Les Mirabeau ne sont plus nécessaires, donc ils ne sont plus possibles.

La providence ne crée pas des hommes pareils quand ils sont inutiles. Elle ne jette pas de cette graine-là au vent.

Et en effet, à quoi pourrait servir maintenant un Mirabeau ? Un Mirabeau, c’est une foudre. Qu’y a-t-il à foudroyer ? Où sont dans la région politique les objets trop haut placés qui attirent le tonnerre ? Nous ne sommes plus comme en 1789, où il y avait dans l’ordre social tant de choses disproportionnées.

Aujourd’hui le sol est à peu près nivelé ; tout est plan, ras, uni. Un orage comme Mirabeau qui passerait sur nous ne trouverait pas un seul sommet où s’accrocher.

Ce n’est pas à dire, parce que nous n’aurons plus besoin d’un Mirabeau, que nous n’ayons plus besoin de grands hommes. Bien au contraire. Il y a certes beau- coup à travailler encore. Tout est défait, rien n’est refait.

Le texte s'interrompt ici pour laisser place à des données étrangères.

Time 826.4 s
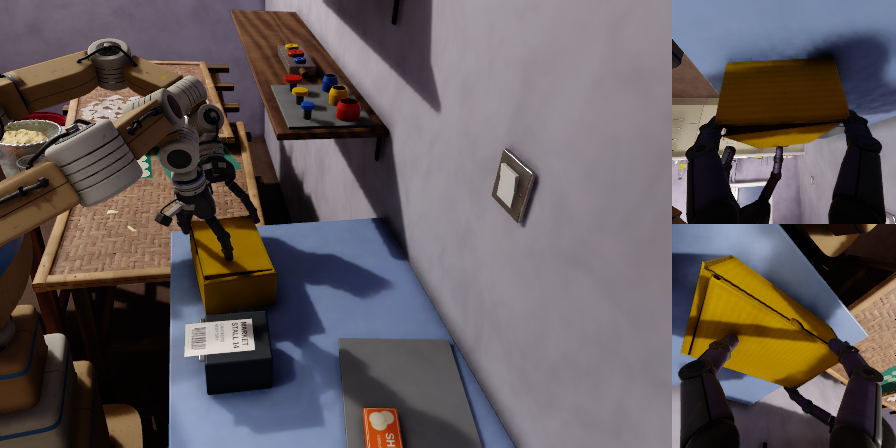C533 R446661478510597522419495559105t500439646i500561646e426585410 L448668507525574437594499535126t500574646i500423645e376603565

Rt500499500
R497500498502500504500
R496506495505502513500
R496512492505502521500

Dans les moments comme celui où nous sommes, le parti de l’avenir se divise en deux classes, les hommes de révolution, les hommes de progrès. Ce sont les hommes de révolution qui déchirent la vieille terre politique, creusent le sillon, jettent la semence ; mais leur temps est court. Aux hommes de progrès appar- tiennent la lente et laborieuse culture des principes, l’étude des saisons propices à la greffe de telle ou telle idée, le travail au jour le jour, l’arrosement de la jeune plante, l’engrais du sol, la récolte pour tous. Ils vont courbés et patients, sous le soleil ou sous la pluie, dans le champ public, épierrant cette terre couverte de ruines, extirpant les chicots du passé qui accrochent encore çà et là, déracinant les souches mortes des anciens régimes, sarclant les abus, cette mauvaise herbe qui pousse si vite dans toutes les lacunes de la loi. Il leur faut bon oeil, bon pied, bonne main. Dignes et consciencieux travailleurs, souvent bien mal payés !

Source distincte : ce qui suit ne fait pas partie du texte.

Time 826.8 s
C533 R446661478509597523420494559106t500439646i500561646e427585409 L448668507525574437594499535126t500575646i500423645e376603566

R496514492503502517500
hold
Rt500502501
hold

Or, selon nous, à l’heure qu’il est, les hommes de révolution ont accompli leur tâche. Ils ont eu tout récemment encore leurs trois jours de semailles en juillet. Qu’ils laissent faire maintenant les hommes de progrès. Après le sillon, l’épi.

Mirabeau, c’est un grand homme de révolution. Il nous faut maintenant le grand homme du progrès.

Nous l’aurons. La France a une initiative trop importante dans la civilisation du globe, pour que les hommes spéciaux lui fassent jamais faute. La France est la mère majestueuse de toutes les idées qui sont aujourd’hui en mission chez tous les peuples. On peut dire que la France, depuis deux siècles, nourrit le monde du lait de ses mamelles. La grande nation a le sang généreux et riche et les entrailles fécondes ; elle est inépuisable en génies ; elle tire de son sein toutes les grandes intelligences dont elle a besoin ; elle a toujours des hommes à la mesure de ses événements, et il ne lui manque dans l’occasion ni des Mirabeau pour commencer ses révolutions ni des Napoléon pour les finir.

La providence ne lui refusera certainement pas le grand homme social, et non plus seulement politique, dont l’avenir a besoin.

En attendant qu’il vienne, sans doute, à peu d’exceptions près, les hommes qui font de l’histoire pour le moment sont petits ; sans doute il est triste que les grands corps de l’état manquent d’idées générales et de larges sympathies ; sans doute il est affligeant qu’on emploie à des badigeonnages le temps qu’on devrait donner à des constructions ; sans doute il est étrange qu’on oublie que la souveraineté vé- ritable est celle de l’intelligence, qu’il faut avant tout éclairer les masses, et que, quand le peuple sera intelligent, alors seulement le peuple sera souverain ; sans doute il est honteux que les magnifiques prémisses de 89 aient amené de certains corollaires comme une tête de sirène amène une queue de poisson, et que des gâcheurs aient pauvrement plaqué tant de lois de plâtre sur des idées de granit ; sans doute il est déplorable que la révolution française ait eu de si maladroits ac- coucheurs ; sans doute. Mais rien d’irréparable n’a encore été fait ; aucun principe essentiel n’a été étouffé dans l’enfantement révolutionnaire ; aucun avortement n’a eu lieu ; toutes les idées qui importent à la civilisation future sont nées viables, et prennent chaque jour force, taille et santé. Certes, quand 1814 est arrivé, toutes ces idées, filles de la révolution, étaient bien jeunes et bien petites encore, et tout à fait au berceau ; et la restauration, il faut en convenir, leur a été une maigre et mauvaise nourrice. Cependant, il faut en convenir aussi, elle n’en a tué aucune. Le groupe des principes est complet.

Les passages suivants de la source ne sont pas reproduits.